In Viola’s work, certain subjects (such as the elements earth, water, air, and fire, landscapes, plants, animals, humans, the artist himself, members of his family) not only appear repeatedly but are, in some cases, obvious references to other own works. One such “strand of themes” (Neumaier) running through Viola’s work are images of people diving into or floating in water, as in installations like Five Angels for the Millennium (2001). In an earlier work, The Reflecting Pool (1979), Viola’s own leap into the water is not completed. Still, Viola regards this process as a “baptism” in its original sense of a process of catharsis or clearing away. For him, “water is such a powerful, obvious symbol of cleansing, and also of birth, rebirth, and even death.”

The work on which the poster motif of the exhibition at the Museum der Moderne Salzburg is based is also part of the artist’s decades-long exploration of the element of water.
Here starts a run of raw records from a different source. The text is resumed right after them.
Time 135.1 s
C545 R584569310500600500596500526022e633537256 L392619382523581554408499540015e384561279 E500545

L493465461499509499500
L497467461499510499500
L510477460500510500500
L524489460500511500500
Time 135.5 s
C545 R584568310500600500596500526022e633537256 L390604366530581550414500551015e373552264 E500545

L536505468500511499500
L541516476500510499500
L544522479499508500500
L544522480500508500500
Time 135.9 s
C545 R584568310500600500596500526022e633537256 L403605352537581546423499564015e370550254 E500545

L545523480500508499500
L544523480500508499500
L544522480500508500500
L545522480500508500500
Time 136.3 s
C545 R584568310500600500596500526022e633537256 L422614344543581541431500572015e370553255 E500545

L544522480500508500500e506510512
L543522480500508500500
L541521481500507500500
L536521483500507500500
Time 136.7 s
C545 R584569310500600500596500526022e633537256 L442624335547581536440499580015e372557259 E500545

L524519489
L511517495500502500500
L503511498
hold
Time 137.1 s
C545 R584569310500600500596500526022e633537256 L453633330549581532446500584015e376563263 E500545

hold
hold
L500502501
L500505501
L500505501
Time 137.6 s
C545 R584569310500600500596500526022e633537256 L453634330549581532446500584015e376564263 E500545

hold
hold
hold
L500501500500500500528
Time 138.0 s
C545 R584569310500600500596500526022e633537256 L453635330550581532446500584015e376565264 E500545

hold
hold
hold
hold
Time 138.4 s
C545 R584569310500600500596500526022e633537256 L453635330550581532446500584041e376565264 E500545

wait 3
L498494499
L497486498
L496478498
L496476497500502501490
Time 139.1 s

Sharon (2013) is one of Viola’s “Water Portraits” which are unsettling—as water is not a natural environment for humans—but yet here are dreamers who seem to be content in this watery world and who mysteriously seem to be able to exist without the aid of breath.

Light and brightness as a symbol of yearning figure in the installation Night Vigil (2004–2005), a diptych on two screens mounted side by side. They show a woman and a man, kept apart by darkness in the deep of night, being drawn to each other and to the source of light that illuminates their longing. The motifs in Night Vigil are drawn from a 2005 production of Richard Wagner’s opera Tristan and Isolde at the Opéra Bastille on which Viola collaborated with the director Peter Sellars, the conductor Esa-Pekka Salonen, and his studio manager and creative partner Kira Perov.

“Viewing a work by Bill Viola means to enter a room, or a space”, Otto Neumaier frames it. “Many of Viola’s works are essentially rooms or spaces, and for their proper appreciation it is important to experience them as rooms or spaces. Based on their proportions and other features, they convey various experiences, although in many cases they share a kind of structural simplicity that lends them an almost mystical quality”. In this sense, the grand retrospective of Viola’s oeuvre at the Museum der Moderne Salzburg is an invitation to the visitors to immerse themselves in this great artist’s enveloping video-spaces and explore the novel and unwonted perspectives they open on the big questions of life.